家庭や地域社会の現状を見るとき,家族の結びつきや地域社会の連帯意識は弱くなっている。社会体験や自然体験,生活体験が著しく不足し,充実した生活が送れず,ストレスを持っている子供がかなりいる。このため,子供たちにゆとりや心の豊かさを持たせ,多様な価値や,他人を思いやる心を育てたい。さらには自己表現を豊かにしたり,自ら課題を見つけ,自ら学び,自ら考え判断し,行動して,よりよく問題を解決していく資質や能力を育てることが一層重視されなければならない。しかし,これらの理念と現実とはあまりにもかけはなれている。

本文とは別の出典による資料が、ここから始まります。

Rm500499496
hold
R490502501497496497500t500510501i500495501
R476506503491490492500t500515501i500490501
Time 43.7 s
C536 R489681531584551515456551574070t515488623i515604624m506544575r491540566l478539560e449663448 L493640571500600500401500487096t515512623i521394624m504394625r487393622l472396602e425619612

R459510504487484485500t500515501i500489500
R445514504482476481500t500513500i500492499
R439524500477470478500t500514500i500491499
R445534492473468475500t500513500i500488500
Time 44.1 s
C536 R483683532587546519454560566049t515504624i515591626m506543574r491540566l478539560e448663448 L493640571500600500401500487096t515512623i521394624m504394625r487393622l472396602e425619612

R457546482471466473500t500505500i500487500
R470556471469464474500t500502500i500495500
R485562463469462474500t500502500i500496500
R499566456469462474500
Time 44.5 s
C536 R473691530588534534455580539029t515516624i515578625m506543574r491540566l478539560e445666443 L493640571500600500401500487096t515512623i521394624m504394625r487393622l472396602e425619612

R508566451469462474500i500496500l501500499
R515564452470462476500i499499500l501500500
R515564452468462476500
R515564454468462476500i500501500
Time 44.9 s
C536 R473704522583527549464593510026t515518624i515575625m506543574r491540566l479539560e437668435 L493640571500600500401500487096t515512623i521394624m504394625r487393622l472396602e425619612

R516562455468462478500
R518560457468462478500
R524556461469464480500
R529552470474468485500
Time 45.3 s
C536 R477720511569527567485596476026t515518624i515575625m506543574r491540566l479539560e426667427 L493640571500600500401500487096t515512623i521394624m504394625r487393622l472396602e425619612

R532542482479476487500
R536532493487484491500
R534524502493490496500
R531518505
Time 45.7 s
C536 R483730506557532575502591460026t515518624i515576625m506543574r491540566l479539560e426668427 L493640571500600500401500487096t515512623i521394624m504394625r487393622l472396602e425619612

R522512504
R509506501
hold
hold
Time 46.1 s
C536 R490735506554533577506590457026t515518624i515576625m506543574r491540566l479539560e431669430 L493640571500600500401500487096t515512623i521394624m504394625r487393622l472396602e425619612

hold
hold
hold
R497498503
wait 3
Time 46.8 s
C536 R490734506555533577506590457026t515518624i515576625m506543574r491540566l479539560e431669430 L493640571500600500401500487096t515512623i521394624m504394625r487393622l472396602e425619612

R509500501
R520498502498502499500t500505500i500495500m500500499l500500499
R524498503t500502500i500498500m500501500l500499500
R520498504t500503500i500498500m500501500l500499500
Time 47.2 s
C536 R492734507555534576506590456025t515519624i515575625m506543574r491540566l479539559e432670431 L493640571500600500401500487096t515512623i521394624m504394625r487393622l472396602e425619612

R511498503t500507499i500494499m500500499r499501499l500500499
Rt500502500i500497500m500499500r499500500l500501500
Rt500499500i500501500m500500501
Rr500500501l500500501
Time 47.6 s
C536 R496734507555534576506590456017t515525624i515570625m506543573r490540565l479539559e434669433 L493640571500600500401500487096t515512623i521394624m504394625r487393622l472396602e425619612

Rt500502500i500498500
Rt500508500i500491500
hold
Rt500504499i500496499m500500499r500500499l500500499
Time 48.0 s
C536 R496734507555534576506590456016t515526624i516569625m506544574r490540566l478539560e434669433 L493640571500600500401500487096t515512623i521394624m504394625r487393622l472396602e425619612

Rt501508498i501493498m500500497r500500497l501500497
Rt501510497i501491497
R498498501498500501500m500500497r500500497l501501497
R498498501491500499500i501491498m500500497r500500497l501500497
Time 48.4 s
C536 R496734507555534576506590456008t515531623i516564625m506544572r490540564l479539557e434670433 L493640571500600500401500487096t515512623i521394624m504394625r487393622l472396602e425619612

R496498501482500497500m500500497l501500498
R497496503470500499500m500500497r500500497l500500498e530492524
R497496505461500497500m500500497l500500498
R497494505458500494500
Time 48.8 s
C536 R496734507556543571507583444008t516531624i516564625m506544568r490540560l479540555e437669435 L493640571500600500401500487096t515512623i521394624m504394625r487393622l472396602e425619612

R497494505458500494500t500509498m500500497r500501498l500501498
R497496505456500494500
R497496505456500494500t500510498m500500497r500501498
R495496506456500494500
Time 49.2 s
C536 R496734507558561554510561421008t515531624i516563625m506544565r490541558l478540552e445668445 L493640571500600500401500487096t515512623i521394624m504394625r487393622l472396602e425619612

いまや教育者は,歴史と現実,世界の動向と我が国の現状,教育理論と実践,国の学習指導の基準と学校や地域の具体的実践等々,多くの葛藤の中から今日の教育状況を切り開き解決の道を見つけなければならない。
このような今日の教育をめぐる状況を捉え,教育研究の水準の向上と理論的なフレームワーク,教育の実践的な課題と解決方法,新しい学習指導要領に基づく実践の基礎を具体的に明らかにし,世紀の教育研究と実践の進展のために,さらには混迷する教育の問題解決の一助たらんとして,本書を企画し,編集した次第である。
本書は,それぞれの学問領域の第一人者に基礎用語の選定をいただき,執筆に当たっては優れた研究者,教育者等からご協力を賜った。編集や執筆の多大な努力と労苦に感謝を申し上げたい。さらに,明治図書の江部満,樋口雅子両氏ほかに格別のお世話になった。心から謝意を表したい。